Apply $(1)$ again with $a = x_1$ , $b = x_1 + h$ , $c = x_2$ for small $h > 0$ :

\frac{f(x_1 + h) - f(x_1)}{h} \;\leq\; \frac{f(x_2) - f(x_1 + h)}{x_2 - x_1 - h}.

Taking $h \to 0^+$ on the left gives $f'(x_1)$ , and the right side tends to $\dfrac{f(x_2) - f(x_1)}{x_2 - x_1}$ .

Chaining:

f'(x_1) \;\leq\; \frac{f(x_2) - f(x_1)}{x_2 - x_1} \;\leq\; f'(x_2).

So $f'(x_1) \leq f'(x_2)$ . $\square$

Proof ( $\Leftarrow$ ): $f'$ non-decreasing $\Rightarrow$ convex

Assume $f'$ is non-decreasing on $I$ . Take $x < y$ in $I$ and $\lambda \in (0, 1)$ ; set $z \coloneqq \lambda x + (1 - \lambda)y$ , so $x < z < y$ .

Note that $z - x = (1-\lambda)(y - x)$ and $y - z = \lambda(y - x)$ .

By the Mean Value Theorem:

f(z) - f(x) \;=\; f'(c_1)(z - x) \quad\text{for some } c_1 \in (x, z),

f(y) - f(z) \;=\; f'(c_2)(y - z) \quad\text{for some } c_2 \in (z, y).

Since $c_1 < z < c_2$ and $f'$ is non-decreasing, $f'(c_1) \leq f'(c_2)$ . Therefore:

\frac{f(z) - f(x)}{z - x} \;=\; f'(c_1) \;\leq\; f'(c_2) \;=\; \frac{f(y) - f(z)}{y - z}.

Substituting $z - x = (1-\lambda)(y-x)$ and $y - z = \lambda(y-x)$ :

\frac{f(z) - f(x)}{1 - \lambda} \;\leq\; \frac{f(y) - f(z)}{\lambda}.

Multiply through by $\lambda(1-\lambda) > 0$ :

\lambda\bigl(f(z) - f(x)\bigr) \;\leq\; (1-\lambda)\bigl(f(y) - f(z)\bigr).

Rearranging:

\lambda f(z) - \lambda f(x) \;\leq\; (1-\lambda)f(y) - (1-\lambda)f(z),

f(z) \;\leq\; \lambda f(x) + (1-\lambda)f(y). \quad \square

This is exactly the chord inequality, so $f$ is convex.

Condition 2: convexity via the second derivative

Theorem. Let $f \in C^2(I)$ . Then $f$ is convex on $I$ if and only if $f''(x) \geq 0$ for all $x \in I$ .

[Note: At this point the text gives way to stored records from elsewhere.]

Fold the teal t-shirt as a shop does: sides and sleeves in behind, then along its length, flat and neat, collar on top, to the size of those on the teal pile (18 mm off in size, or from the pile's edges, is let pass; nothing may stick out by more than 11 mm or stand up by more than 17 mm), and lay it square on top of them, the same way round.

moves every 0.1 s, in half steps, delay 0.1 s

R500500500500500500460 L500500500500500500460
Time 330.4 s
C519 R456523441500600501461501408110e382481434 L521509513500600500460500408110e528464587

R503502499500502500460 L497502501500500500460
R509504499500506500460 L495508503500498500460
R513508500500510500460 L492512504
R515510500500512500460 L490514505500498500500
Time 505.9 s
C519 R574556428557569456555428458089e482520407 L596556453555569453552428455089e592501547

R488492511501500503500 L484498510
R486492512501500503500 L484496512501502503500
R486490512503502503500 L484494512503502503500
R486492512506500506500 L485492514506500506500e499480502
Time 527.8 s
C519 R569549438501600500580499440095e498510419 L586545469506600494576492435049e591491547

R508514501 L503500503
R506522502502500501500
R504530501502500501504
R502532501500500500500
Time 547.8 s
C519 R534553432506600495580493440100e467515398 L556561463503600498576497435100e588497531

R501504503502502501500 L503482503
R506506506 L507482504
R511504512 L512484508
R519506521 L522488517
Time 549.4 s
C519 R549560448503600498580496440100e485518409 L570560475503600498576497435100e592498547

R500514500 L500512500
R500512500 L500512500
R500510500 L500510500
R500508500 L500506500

Proof. By Condition 1, $f$ is convex on $I$ if and only if $f'$ is non-decreasing on $I$ . By the Monotonicity Test applied to $f'$ , $f'$ is non-decreasing on $I$ if and only if $(f')' = f'' \geq 0$ on $I$ . Chaining the two equivalences gives the result. $\square$

Strict convexity

Corollary. If $f''(x) > 0$ for all $x \in I$ , then $f$ is strictly convex on $I$ .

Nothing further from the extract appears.